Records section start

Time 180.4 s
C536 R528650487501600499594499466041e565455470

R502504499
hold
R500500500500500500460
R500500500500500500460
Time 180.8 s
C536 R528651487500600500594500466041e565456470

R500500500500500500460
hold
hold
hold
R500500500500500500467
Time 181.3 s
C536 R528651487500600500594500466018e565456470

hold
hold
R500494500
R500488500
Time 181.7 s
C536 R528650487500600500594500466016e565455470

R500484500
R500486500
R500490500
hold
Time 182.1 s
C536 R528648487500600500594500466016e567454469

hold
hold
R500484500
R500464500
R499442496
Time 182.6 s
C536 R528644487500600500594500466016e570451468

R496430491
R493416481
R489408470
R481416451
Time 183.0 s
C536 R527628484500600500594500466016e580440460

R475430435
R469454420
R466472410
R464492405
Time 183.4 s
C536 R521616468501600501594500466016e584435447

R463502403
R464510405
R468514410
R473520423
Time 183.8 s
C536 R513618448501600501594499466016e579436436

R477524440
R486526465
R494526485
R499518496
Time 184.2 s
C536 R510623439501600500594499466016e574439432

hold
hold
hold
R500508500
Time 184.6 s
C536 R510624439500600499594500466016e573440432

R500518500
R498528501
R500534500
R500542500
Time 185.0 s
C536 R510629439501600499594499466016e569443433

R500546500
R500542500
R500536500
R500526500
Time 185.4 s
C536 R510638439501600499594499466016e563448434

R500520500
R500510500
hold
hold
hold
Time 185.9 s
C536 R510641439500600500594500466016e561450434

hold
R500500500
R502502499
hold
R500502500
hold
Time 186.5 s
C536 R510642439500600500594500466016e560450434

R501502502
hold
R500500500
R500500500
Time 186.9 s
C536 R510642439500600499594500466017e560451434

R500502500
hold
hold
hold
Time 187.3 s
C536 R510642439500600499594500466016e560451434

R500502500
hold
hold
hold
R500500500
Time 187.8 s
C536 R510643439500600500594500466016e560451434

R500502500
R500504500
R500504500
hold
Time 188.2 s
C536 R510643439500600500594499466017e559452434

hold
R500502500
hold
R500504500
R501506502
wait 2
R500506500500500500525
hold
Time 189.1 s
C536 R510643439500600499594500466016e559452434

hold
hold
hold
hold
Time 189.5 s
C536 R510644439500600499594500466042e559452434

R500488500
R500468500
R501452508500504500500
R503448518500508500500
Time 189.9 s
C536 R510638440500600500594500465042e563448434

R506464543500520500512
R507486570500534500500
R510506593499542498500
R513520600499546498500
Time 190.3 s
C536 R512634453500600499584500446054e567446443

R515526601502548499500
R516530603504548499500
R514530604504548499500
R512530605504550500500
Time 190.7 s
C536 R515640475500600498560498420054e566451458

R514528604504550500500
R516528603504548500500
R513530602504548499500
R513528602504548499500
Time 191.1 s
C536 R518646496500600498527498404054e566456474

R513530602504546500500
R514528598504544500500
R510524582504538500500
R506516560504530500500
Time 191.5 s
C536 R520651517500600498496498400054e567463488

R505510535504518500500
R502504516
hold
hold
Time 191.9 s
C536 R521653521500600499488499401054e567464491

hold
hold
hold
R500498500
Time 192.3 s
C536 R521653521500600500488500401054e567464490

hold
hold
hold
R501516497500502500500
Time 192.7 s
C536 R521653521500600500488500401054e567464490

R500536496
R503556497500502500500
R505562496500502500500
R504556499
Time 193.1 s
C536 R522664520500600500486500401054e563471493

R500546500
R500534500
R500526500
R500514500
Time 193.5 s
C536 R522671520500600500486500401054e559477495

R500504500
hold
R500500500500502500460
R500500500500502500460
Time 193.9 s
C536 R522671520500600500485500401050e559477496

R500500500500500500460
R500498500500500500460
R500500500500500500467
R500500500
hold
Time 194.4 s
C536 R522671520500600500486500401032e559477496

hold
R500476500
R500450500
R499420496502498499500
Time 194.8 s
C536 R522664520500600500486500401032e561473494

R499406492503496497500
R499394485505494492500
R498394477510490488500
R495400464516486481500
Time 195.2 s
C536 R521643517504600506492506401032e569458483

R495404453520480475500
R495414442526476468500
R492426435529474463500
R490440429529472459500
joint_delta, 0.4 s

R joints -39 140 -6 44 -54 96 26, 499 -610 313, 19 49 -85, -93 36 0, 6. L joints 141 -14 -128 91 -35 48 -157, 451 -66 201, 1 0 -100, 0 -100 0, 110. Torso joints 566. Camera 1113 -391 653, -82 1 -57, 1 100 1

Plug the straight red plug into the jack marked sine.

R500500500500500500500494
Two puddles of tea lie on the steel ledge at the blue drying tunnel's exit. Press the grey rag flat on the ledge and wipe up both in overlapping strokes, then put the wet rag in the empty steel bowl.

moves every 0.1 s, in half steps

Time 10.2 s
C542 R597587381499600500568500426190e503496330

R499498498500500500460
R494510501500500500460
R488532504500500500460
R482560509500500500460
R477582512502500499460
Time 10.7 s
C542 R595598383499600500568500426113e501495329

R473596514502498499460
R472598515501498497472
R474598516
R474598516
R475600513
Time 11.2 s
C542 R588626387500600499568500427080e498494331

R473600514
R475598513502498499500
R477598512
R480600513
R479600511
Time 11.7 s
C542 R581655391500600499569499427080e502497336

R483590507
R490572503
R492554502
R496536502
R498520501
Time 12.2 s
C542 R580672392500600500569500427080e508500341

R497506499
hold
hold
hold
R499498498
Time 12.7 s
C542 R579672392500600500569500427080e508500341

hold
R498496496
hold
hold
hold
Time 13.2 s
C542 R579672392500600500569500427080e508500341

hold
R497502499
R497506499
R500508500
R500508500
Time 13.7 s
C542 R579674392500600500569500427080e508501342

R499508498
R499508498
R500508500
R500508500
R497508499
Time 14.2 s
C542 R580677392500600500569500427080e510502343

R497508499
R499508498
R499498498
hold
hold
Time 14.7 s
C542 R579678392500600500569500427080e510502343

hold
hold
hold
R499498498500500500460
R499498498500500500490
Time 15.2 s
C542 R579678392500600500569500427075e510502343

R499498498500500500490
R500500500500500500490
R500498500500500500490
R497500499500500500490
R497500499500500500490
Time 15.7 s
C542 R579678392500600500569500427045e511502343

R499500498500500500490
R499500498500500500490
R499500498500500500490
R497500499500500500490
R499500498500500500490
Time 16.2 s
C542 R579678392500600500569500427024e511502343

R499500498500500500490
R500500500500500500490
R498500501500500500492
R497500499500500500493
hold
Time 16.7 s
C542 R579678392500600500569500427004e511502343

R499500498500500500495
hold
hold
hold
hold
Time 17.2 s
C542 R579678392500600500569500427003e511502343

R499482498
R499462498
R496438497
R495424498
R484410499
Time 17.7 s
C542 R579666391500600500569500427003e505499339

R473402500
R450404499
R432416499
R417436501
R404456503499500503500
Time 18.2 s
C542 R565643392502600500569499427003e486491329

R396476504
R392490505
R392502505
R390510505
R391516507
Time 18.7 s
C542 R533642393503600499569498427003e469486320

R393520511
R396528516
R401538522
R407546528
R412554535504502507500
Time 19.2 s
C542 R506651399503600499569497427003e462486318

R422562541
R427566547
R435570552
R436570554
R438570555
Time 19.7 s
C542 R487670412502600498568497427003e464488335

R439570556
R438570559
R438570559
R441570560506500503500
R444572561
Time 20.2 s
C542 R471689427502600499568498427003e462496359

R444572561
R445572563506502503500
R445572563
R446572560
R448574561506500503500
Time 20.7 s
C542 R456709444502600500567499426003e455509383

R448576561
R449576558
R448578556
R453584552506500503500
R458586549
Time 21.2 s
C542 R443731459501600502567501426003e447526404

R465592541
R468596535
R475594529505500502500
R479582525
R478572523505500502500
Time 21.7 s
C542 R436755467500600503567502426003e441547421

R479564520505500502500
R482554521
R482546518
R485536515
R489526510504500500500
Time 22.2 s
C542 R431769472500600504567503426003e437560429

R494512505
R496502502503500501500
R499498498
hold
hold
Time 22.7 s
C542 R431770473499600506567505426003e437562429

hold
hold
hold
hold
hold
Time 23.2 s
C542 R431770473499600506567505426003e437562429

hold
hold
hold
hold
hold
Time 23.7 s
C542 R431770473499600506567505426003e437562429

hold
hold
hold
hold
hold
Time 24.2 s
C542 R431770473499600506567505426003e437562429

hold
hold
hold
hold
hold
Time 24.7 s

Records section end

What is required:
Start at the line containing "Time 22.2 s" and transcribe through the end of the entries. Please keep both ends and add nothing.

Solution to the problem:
Time 22.2 s
C542 R431769472500600504567503426003e437560429

R494512505
R496502502503500501500
R499498498
hold
hold
Time 22.7 s
C542 R431770473499600506567505426003e437562429

hold
hold
hold
hold
hold
Time 23.2 s
C542 R431770473499600506567505426003e437562429

hold
hold
hold
hold
hold
Time 23.7 s
C542 R431770473499600506567505426003e437562429

hold
hold
hold
hold
hold
Time 24.2 s
C542 R431770473499600506567505426003e437562429

hold
hold
hold
hold
hold
Time 24.7 s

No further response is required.